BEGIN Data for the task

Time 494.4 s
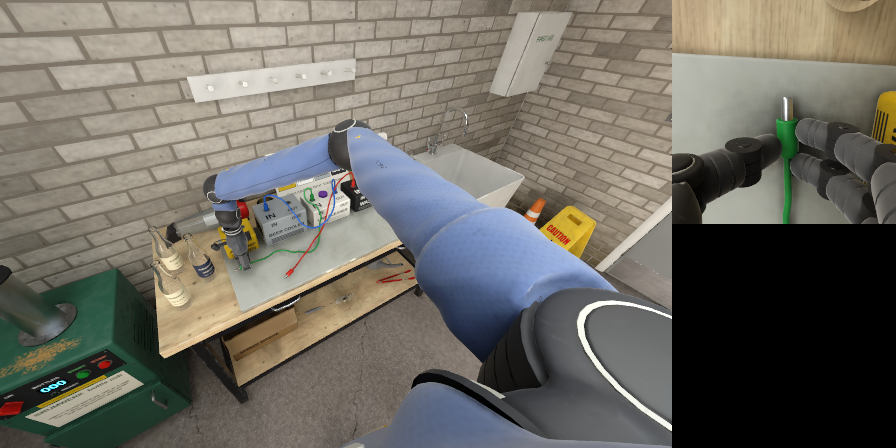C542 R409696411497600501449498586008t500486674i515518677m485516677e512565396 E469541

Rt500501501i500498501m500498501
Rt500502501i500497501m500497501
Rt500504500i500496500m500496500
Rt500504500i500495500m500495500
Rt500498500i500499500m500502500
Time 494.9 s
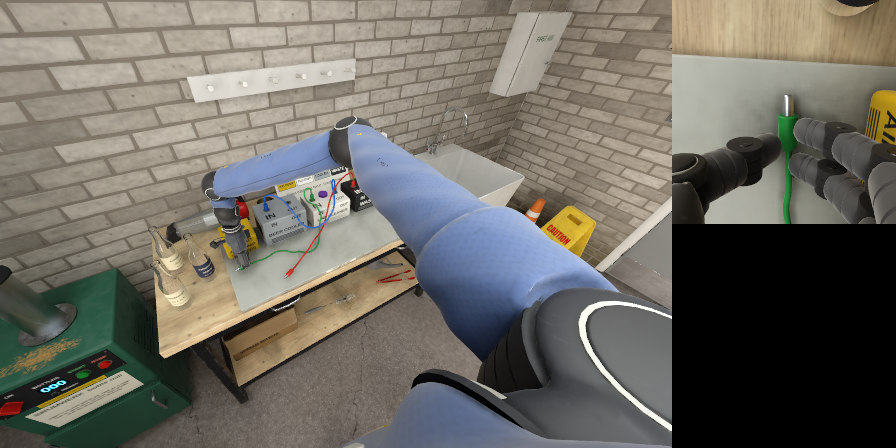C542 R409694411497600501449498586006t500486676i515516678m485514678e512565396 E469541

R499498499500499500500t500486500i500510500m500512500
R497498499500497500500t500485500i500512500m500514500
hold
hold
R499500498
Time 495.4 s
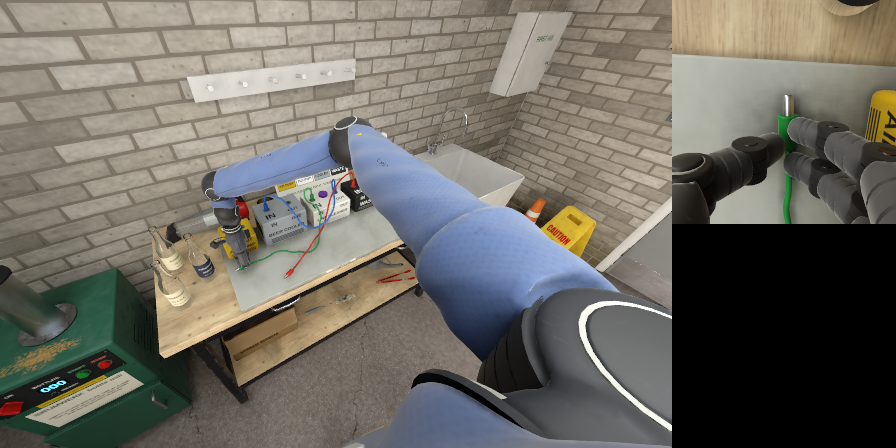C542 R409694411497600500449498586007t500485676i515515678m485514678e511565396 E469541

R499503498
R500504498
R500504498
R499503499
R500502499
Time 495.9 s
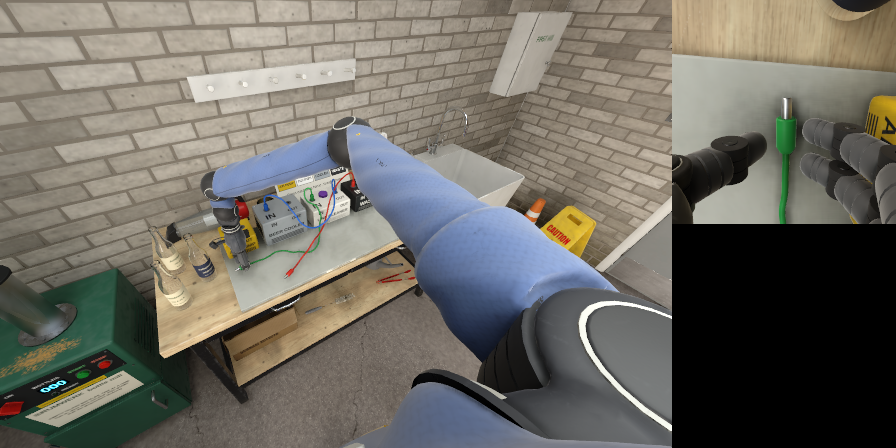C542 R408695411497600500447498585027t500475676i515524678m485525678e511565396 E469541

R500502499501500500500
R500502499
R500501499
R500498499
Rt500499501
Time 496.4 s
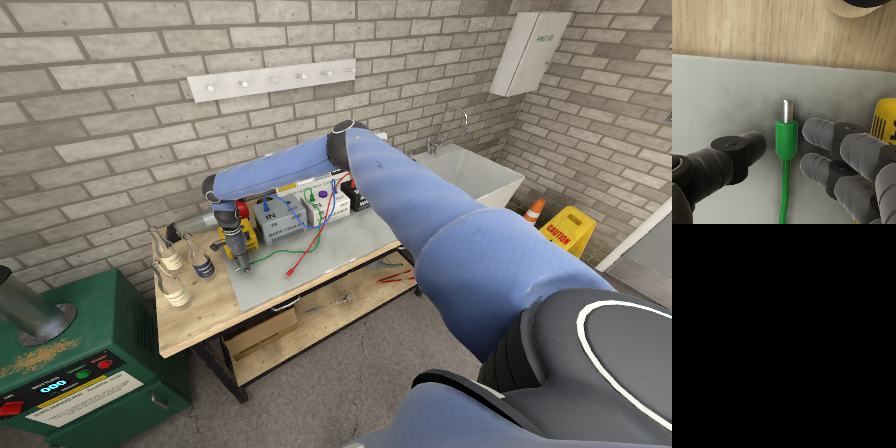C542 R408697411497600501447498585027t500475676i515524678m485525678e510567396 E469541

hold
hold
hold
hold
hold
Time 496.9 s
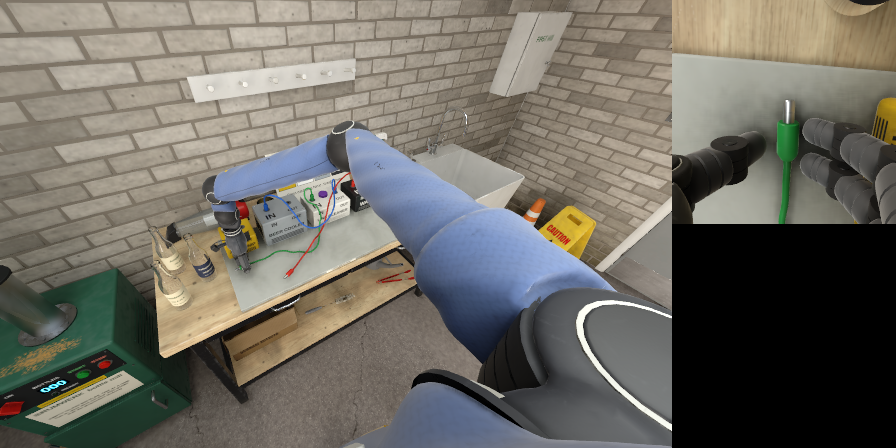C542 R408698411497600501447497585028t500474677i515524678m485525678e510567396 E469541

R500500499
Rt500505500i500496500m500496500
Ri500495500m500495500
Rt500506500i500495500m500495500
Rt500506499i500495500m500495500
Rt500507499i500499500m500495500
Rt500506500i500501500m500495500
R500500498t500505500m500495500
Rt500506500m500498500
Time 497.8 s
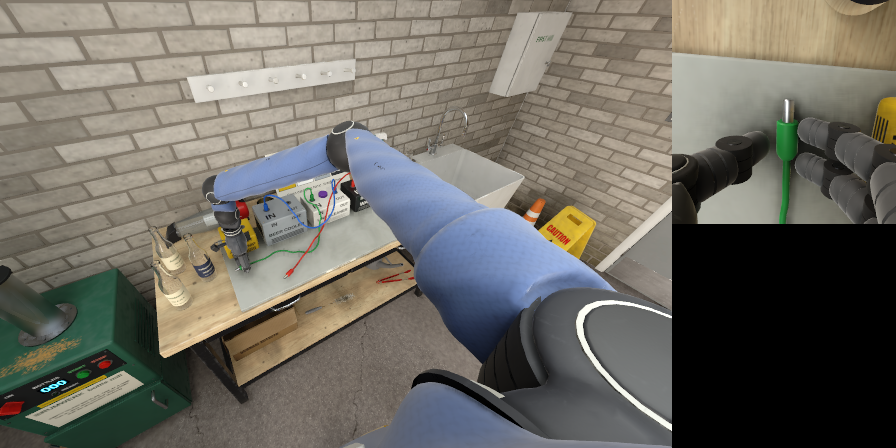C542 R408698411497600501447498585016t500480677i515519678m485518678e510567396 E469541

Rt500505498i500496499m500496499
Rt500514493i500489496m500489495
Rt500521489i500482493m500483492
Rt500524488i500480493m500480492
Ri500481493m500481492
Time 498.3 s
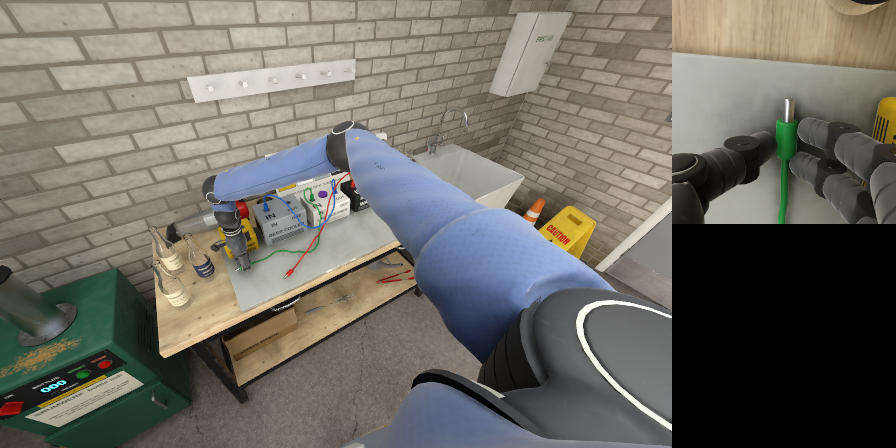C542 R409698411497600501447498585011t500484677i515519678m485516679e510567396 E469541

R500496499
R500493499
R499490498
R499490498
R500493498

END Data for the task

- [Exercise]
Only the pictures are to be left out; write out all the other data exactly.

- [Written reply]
Time 494.4 s
C542 R409696411497600501449498586008t500486674i515518677m485516677e512565396 E469541

Rt500501501i500498501m500498501
Rt500502501i500497501m500497501
Rt500504500i500496500m500496500
Rt500504500i500495500m500495500
Rt500498500i500499500m500502500
Time 494.9 s
C542 R409694411497600501449498586006t500486676i515516678m485514678e512565396 E469541

R499498499500499500500t500486500i500510500m500512500
R497498499500497500500t500485500i500512500m500514500
hold
hold
R499500498
Time 495.4 s
C542 R409694411497600500449498586007t500485676i515515678m485514678e511565396 E469541

R499503498
R500504498
R500504498
R499503499
R500502499
Time 495.9 s
C542 R408695411497600500447498585027t500475676i515524678m485525678e511565396 E469541

R500502499501500500500
R500502499
R500501499
R500498499
Rt500499501
Time 496.4 s
C542 R408697411497600501447498585027t500475676i515524678m485525678e510567396 E469541

hold
hold
hold
hold
hold
Time 496.9 s
C542 R408698411497600501447497585028t500474677i515524678m485525678e510567396 E469541

R500500499
Rt500505500i500496500m500496500
Ri500495500m500495500
Rt500506500i500495500m500495500
Rt500506499i500495500m500495500
Rt500507499i500499500m500495500
Rt500506500i500501500m500495500
R500500498t500505500m500495500
Rt500506500m500498500
Time 497.8 s
C542 R408698411497600501447498585016t500480677i515519678m485518678e510567396 E469541

Rt500505498i500496499m500496499
Rt500514493i500489496m500489495
Rt500521489i500482493m500483492
Rt500524488i500480493m500480492
Ri500481493m500481492
Time 498.3 s
C542 R409698411497600501447498585011t500484677i515519678m485516679e510567396 E469541

R500496499
R500493499
R499490498
R499490498
R500493498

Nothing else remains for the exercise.